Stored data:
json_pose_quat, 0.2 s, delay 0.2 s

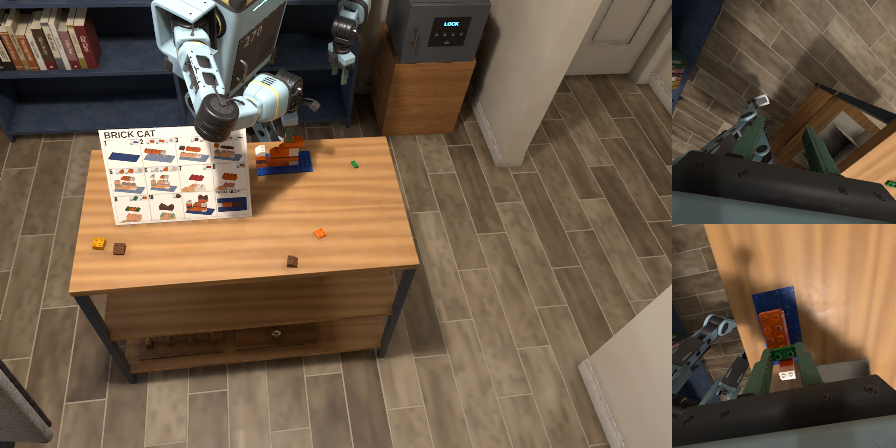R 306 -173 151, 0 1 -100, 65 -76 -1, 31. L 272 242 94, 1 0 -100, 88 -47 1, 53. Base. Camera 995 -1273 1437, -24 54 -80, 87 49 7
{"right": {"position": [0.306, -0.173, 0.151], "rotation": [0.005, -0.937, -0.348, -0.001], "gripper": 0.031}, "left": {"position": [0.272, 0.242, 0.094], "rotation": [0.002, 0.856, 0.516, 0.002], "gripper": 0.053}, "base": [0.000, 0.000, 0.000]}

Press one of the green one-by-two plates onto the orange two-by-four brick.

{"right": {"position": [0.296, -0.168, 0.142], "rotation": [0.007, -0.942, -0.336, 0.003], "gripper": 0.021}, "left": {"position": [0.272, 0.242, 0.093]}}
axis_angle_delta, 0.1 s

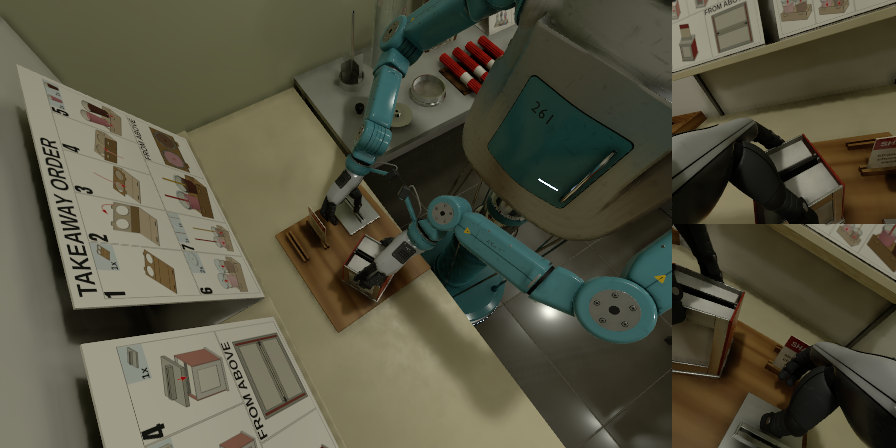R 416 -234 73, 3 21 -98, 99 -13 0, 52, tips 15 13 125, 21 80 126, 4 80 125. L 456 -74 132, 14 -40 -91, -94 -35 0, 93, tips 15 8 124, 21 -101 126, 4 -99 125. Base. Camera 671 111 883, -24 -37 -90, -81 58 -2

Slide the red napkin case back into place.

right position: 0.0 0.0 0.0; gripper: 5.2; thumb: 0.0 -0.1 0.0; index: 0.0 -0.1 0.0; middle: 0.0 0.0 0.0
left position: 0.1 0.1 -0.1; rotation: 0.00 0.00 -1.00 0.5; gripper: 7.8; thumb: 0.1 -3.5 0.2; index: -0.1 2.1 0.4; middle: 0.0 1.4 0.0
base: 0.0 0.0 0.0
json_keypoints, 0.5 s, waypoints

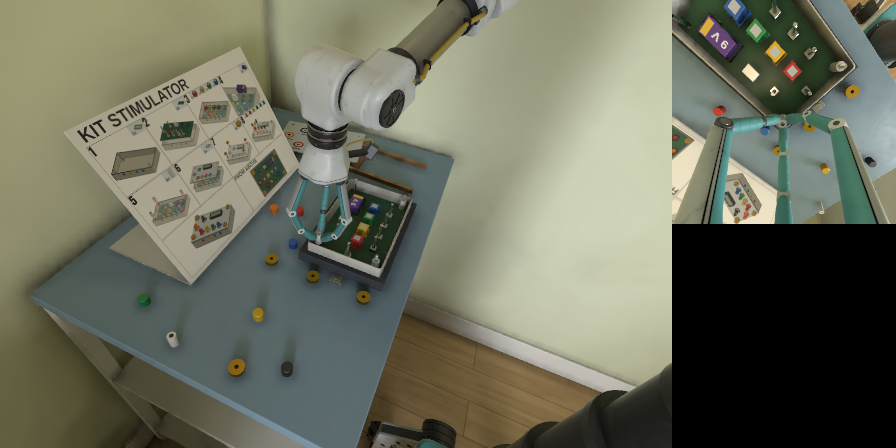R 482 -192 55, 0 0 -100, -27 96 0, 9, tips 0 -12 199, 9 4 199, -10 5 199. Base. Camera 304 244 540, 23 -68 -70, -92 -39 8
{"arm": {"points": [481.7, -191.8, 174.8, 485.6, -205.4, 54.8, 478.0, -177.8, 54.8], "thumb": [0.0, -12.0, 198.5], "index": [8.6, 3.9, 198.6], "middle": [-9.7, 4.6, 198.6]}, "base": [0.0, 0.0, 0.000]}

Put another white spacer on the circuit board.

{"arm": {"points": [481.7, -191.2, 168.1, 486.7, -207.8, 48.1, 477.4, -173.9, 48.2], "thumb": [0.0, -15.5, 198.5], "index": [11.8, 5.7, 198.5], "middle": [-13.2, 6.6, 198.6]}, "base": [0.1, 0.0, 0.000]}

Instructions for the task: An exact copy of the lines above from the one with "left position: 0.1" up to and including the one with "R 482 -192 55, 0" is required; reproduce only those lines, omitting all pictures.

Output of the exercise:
left position: 0.1 0.1 -0.1; rotation: 0.00 0.00 -1.00 0.5; gripper: 7.8; thumb: 0.1 -3.5 0.2; index: -0.1 2.1 0.4; middle: 0.0 1.4 0.0
base: 0.0 0.0 0.0
json_keypoints, 0.5 s, waypoints

R 482 -192 55, 0 0 -100, -27 96 0, 9, tips 0 -12 199, 9 4 199, -10 5 199. Base. Camera 304 244 540, 23 -68 -70, -92 -39 8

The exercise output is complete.